Exploit Every Cycle: Vectorized Time Series Algorithms on Modern Commodity CPUs
Proceedings of International Workshop on Accelerating Analytics and Data Management Systems Using Modern Processor and Storage Architectures (ADMS), affiliated with PVLDB (CCF-A), 2016
Many time series algorithms reduce the computation cost by pruning unpromising candidates with lower-bound distance functions. In this paper, we focus on an orthogonal research direction that further boosts the performance by unlocking the potentials of modern commodity CPUs. First, we conduct a performance profiling on existing algorithms to understand where does time go. Second, we design vectorized implementations for lower-bound and distance functions that can enjoy characteristics (e.g., data parallelism, caching, branch prediction) provided by CPU. Third, our vectorized methods are general and applicable to many time series problems such as subsequence search, motif discovery and kNN classification. Our experimental study on real datasets shows that our proposal can achieve up to 6 times of speedup.

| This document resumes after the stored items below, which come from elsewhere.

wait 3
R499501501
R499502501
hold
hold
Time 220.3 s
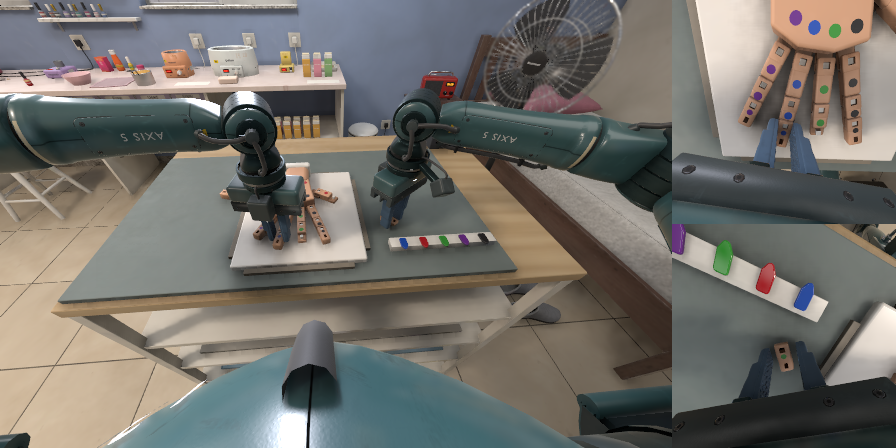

Exploit Every Bit: Effective Caching for High-Dimensional Nearest Neighbor Search
IEEE Transactions on Knowledge and Data Engineering (TKDE, CCF-A), 2016
High-dimensional k nearest neighbor (kNN) search has a wide range of applications in multimedia information retrieval. Existing disk-based k NN search methods incur significant I/O costs in the candidate refinement phase. In this paper, we propose to cache compact approximate representations of data points in main memory in order to reduce the candidate refinement time during k NN search. This problem raises two challenging issues: (i) which is the most effective encoding scheme for data points to support k NN search? and (ii) what is the optimal number of bits for encoding a data point? For (i), we formulate and solve a novel histogram optimization problem that decides the most effective encoding scheme. For (ii), we develop a cost model for automatically tuning the optimal number of bits for encoding points. In addition, our approach is generic and applicable to exact / approximate k NN search methods. Extensive experimental results on real datasets demonstrate that our proposal can accelerate the candidate refinement time of k NN search by at least an order of magnitude.

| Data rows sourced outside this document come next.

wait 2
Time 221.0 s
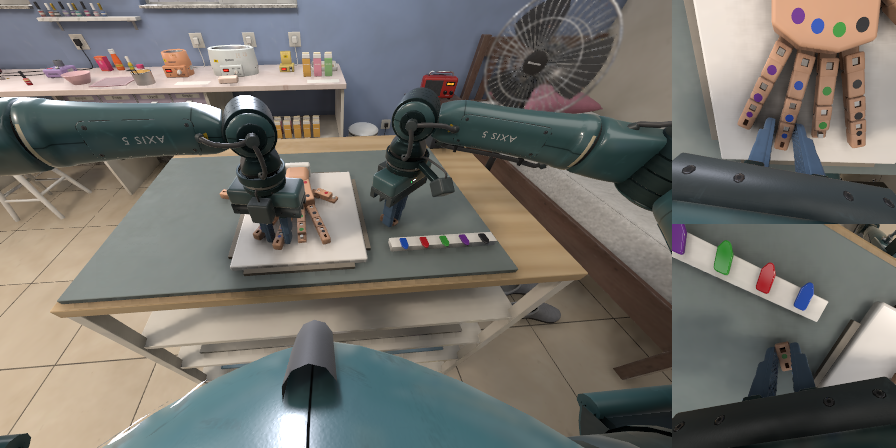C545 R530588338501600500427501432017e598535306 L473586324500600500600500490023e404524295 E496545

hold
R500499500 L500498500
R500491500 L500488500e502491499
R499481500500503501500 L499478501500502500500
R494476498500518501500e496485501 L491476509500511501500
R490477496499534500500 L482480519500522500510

Diversified caching for replicated web search engines
IEEE International Conference on Data Engineering (ICED, CCF-A), 2015
Commercial web search engines adopt parallel and replicated architecture in order to support high query throughput. In this paper, we investigate the effect of caching on the throughput in such a setting. A simple scheme, called uniform caching, would replicate the cache content to all servers. Unfortunately, it does not exploit the variations among queries, thus wasting memory space on caching the same cache content redundantly on multiple servers. To tackle this limitation, we propose a diversified caching problem, which aims to diversify the types of queries served by different servers, and maximize the sharing of terms among queries assigned to the same server. We show that it is NP-hard to find the optimal diversified caching scheme, and identify intuitive properties to seek good solutions. Then we present a framework with a suite of techniques and heuristics for diversified caching. Finally, we evaluate the proposed solution with competitors by using a real dataset and a real query log.